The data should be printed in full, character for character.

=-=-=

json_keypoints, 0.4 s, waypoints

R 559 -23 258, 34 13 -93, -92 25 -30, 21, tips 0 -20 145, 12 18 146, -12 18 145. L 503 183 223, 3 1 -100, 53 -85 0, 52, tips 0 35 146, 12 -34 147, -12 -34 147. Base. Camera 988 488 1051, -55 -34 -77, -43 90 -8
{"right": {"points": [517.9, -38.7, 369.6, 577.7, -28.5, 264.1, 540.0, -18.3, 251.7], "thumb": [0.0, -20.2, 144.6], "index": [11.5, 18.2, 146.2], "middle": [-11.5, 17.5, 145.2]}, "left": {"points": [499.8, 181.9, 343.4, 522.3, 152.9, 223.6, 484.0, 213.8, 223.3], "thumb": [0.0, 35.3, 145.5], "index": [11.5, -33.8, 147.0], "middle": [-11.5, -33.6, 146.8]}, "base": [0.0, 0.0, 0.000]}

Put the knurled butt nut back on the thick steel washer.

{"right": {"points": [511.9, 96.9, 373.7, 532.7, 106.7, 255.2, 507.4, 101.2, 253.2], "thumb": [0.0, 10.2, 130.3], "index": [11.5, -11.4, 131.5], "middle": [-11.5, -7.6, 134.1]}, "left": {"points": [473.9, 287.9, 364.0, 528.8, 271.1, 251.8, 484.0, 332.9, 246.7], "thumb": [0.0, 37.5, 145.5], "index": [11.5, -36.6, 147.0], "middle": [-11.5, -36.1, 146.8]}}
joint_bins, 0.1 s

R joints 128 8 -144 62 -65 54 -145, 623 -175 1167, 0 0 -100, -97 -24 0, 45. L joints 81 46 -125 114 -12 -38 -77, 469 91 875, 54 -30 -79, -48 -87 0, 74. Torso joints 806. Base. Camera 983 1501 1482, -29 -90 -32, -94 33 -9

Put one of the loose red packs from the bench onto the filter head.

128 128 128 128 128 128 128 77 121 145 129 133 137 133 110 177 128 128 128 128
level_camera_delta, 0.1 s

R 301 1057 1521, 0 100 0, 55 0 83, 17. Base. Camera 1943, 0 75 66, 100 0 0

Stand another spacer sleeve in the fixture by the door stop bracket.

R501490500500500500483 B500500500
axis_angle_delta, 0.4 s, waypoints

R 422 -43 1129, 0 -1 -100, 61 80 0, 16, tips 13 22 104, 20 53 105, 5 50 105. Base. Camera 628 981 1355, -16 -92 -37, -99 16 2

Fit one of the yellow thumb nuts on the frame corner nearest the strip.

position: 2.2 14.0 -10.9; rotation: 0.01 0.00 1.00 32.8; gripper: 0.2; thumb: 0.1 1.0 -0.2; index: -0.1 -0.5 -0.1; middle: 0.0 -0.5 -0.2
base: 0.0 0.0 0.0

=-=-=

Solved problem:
json_keypoints, 0.4 s, waypoints

R 559 -23 258, 34 13 -93, -92 25 -30, 21, tips 0 -20 145, 12 18 146, -12 18 145. L 503 183 223, 3 1 -100, 53 -85 0, 52, tips 0 35 146, 12 -34 147, -12 -34 147. Base. Camera 988 488 1051, -55 -34 -77, -43 90 -8
{"right": {"points": [517.9, -38.7, 369.6, 577.7, -28.5, 264.1, 540.0, -18.3, 251.7], "thumb": [0.0, -20.2, 144.6], "index": [11.5, 18.2, 146.2], "middle": [-11.5, 17.5, 145.2]}, "left": {"points": [499.8, 181.9, 343.4, 522.3, 152.9, 223.6, 484.0, 213.8, 223.3], "thumb": [0.0, 35.3, 145.5], "index": [11.5, -33.8, 147.0], "middle": [-11.5, -33.6, 146.8]}, "base": [0.0, 0.0, 0.000]}

Put the knurled butt nut back on the thick steel washer.

{"right": {"points": [511.9, 96.9, 373.7, 532.7, 106.7, 255.2, 507.4, 101.2, 253.2], "thumb": [0.0, 10.2, 130.3], "index": [11.5, -11.4, 131.5], "middle": [-11.5, -7.6, 134.1]}, "left": {"points": [473.9, 287.9, 364.0, 528.8, 271.1, 251.8, 484.0, 332.9, 246.7], "thumb": [0.0, 37.5, 145.5], "index": [11.5, -36.6, 147.0], "middle": [-11.5, -36.1, 146.8]}}
joint_bins, 0.1 s

R joints 128 8 -144 62 -65 54 -145, 623 -175 1167, 0 0 -100, -97 -24 0, 45. L joints 81 46 -125 114 -12 -38 -77, 469 91 875, 54 -30 -79, -48 -87 0, 74. Torso joints 806. Base. Camera 983 1501 1482, -29 -90 -32, -94 33 -9

Put one of the loose red packs from the bench onto the filter head.

128 128 128 128 128 128 128 77 121 145 129 133 137 133 110 177 128 128 128 128
level_camera_delta, 0.1 s

R 301 1057 1521, 0 100 0, 55 0 83, 17. Base. Camera 1943, 0 75 66, 100 0 0

Stand another spacer sleeve in the fixture by the door stop bracket.

R501490500500500500483 B500500500
axis_angle_delta, 0.4 s, waypoints

R 422 -43 1129, 0 -1 -100, 61 80 0, 16, tips 13 22 104, 20 53 105, 5 50 105. Base. Camera 628 981 1355, -16 -92 -37, -99 16 2

Fit one of the yellow thumb nuts on the frame corner nearest the strip.

position: 2.2 14.0 -10.9; rotation: 0.01 0.00 1.00 32.8; gripper: 0.2; thumb: 0.1 1.0 -0.2; index: -0.1 -0.5 -0.1; middle: 0.0 -0.5 -0.2
base: 0.0 0.0 0.0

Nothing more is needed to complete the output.